The NLRB argued that because Bridgemon suggested mediation (though Geslewitz would not agree to it), and because he was willing to continue discussing the issues, the union’s positions on the key issues must be “gradually softening.”

But the D.C. Circuit was not convinced by this speculation on the part of the NLRB, and quoted its own 2001 case, TruServ Corp. v. NLRB, saying “a vague request by one party for additional meetings, if unaccompanied by an indication of the areas in which that party foresees future concessions, is … insufficient to defeat an impasse where the other party has clearly announced that its position is final.” Once this impasse existed, Erie was relieved of its duty to bargain.

In other words, as the D.C. Circuit put it, “‘You never know’ is no substitute for substantial evidence.” 

 

Navigating Negotiations

In cases such as Erie, evidence is crucial. And for any employer trying to decertify a union, Key says, “the litigation is going to come.” So the best thing for in-house counsel to do is to make sure there is a record of the negotiations. 

In Erie, “if they didn’t have the notes, didn’t have a clear timeline, the case could have turned out differently,” Theodore says. “The evidence of an impasse might have been lacking, even if there really was one.”

Often, according to Key, if the company takes the initiative to write up summaries of its meetings with the union, and then sends them to the union, “the unions are too lazy to read it, or edit it, or write their own version of it. So over time, my summaries become the official records of the negotiations.” That record then becomes a powerful tool in front of the NLRB, or in the courtroom.

Key also points out that Erie creates an easily followed road map for any employer whose goal is to decertify a union. As it was in this case, union security is often an issue on which unions are unwilling to budge, according to Key. If employers make themselves similarly intractable, an impasse cannot be far behind.

“It is exceptionally rare for a union to agree to a contract that eliminates the union security clause,” Key says. “At the end of the day, the union is a business.

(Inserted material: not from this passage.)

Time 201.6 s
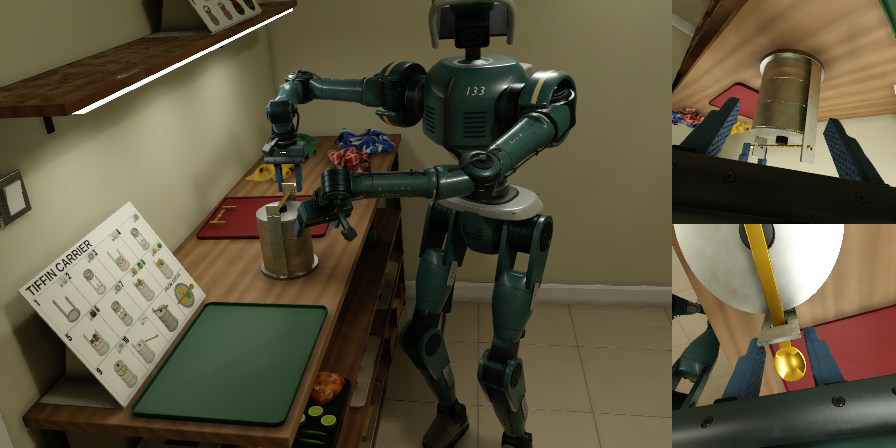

So any other term in the contract, the union would be willing to compromise on, if it means the difference between keeping their dues and losing their dues.”

For employers that want to work with the union, not try to get rid of it, the union security trick can still be a valuable bargaining chip that in-house counsel can offer up in order to get something else they want in the contract.

However, Key says he would have done one thing differently than Erie did in this case. “I will never stop negotiating with the union,” he says. “It just gives the union too much ammunition in the litigation.” Even if the parties have reached an impasse, Key says he would continue negotiations. “I’ll just sit in the room and play Sudoku on my computer while they talk. Just show up.”